Parents of ailing baby make plea in U.K. court
They are seeking permission to send British boy to U.S.
Charlie Gard’s parents want the 11-month-old with rare condition to get experimental treatment.
They couldn’t agree on whether the baby feels pain. They couldn’t agree on how badly his brain has been damaged. They couldn’t even agree on the size of his head.
Lawyers for opposing sides in the case of Charlie Gard, a British infant with a rare genetic disease whose plight has attracted the notice of Pope Francis and President Donald Trump, clashed repeatedly in a London courtroom on Thursday.
Charlie’s parents want to allow him to be treated with an experimental therapy pioneered by a neurologist in the United States. The London hospital that is treating Charlie and several courts have found that he is suffering, cannot be saved and should be allowed to die with dignity.
Charlie’s parents at one point stormed out of the courtroom, visibly frustrated at the resistance to their bid to keep their son alive.
Justice Nicholas Francis of the High Court — who in April ruled that the hospital could take the baby off life support, and whose ruling has been repeatedly upheld — appeared frustrated at having to revisit the case. He expressed dismay that the two sides could not agree on the size of Charlie’s head — a crucial question, since, medical experts said, brain circumference can indicate damage to the brain.

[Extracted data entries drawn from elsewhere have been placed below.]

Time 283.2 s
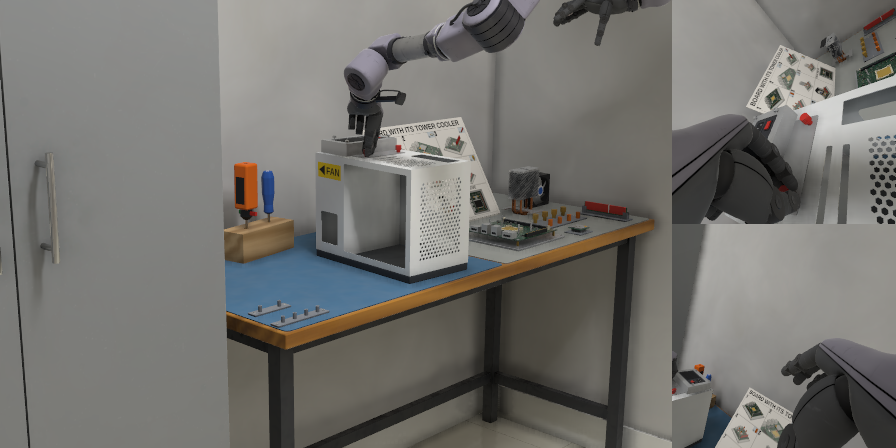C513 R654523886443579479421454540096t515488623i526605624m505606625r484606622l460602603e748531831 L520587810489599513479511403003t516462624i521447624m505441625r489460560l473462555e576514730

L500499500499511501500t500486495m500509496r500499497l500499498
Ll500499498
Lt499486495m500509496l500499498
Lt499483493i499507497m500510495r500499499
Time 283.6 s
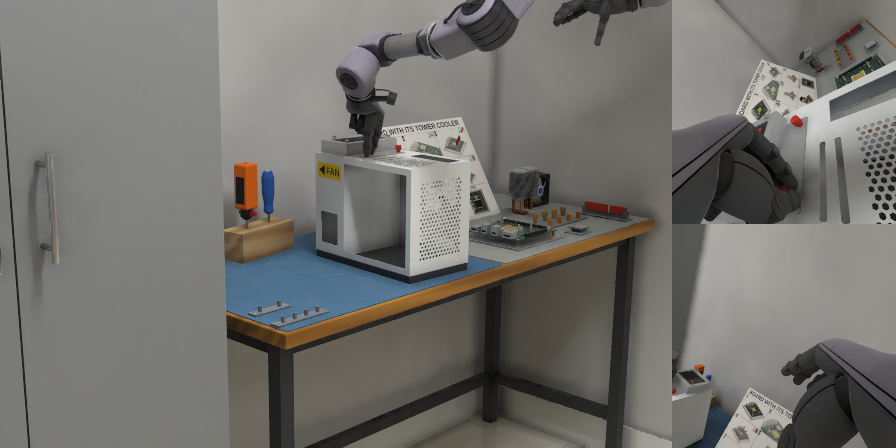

The judge heard testimony via video link from a neurologist in the United States who has promoted an experimental therapy that he believes could help the boy, even though it has never been tried on anyone with the mutation that makes Charlie’s form of the disease — mitochondrial DNA depletion syndrome — particularly severe.
The judge has barred journalists from identifying the neurologist, known only in court papers as Dr. I, but New-York-Presbyterian Hospital/Columbia University Medical Center went on record last week to say that it was willing to admit Charlie as a patient or send an experimental drug to London.
Pressed by Victoria Butler-Cole, a lawyer for the infant’s appointed guardian, the neurologist also acknowledged that the disease had no cure. He insisted, however, that the therapy had a small chance of improving the baby’s cognitive function — even though he told the court in April that the boy had suffered significant brain damage, and even though he acknowledged that the child’s condition had only worsened since then.
In the United Kingdom, disputes like Charlie’s rarely end up in court, but when they do, it is the courts — not the parents — that have the final say in determining what is in the best interests of the child.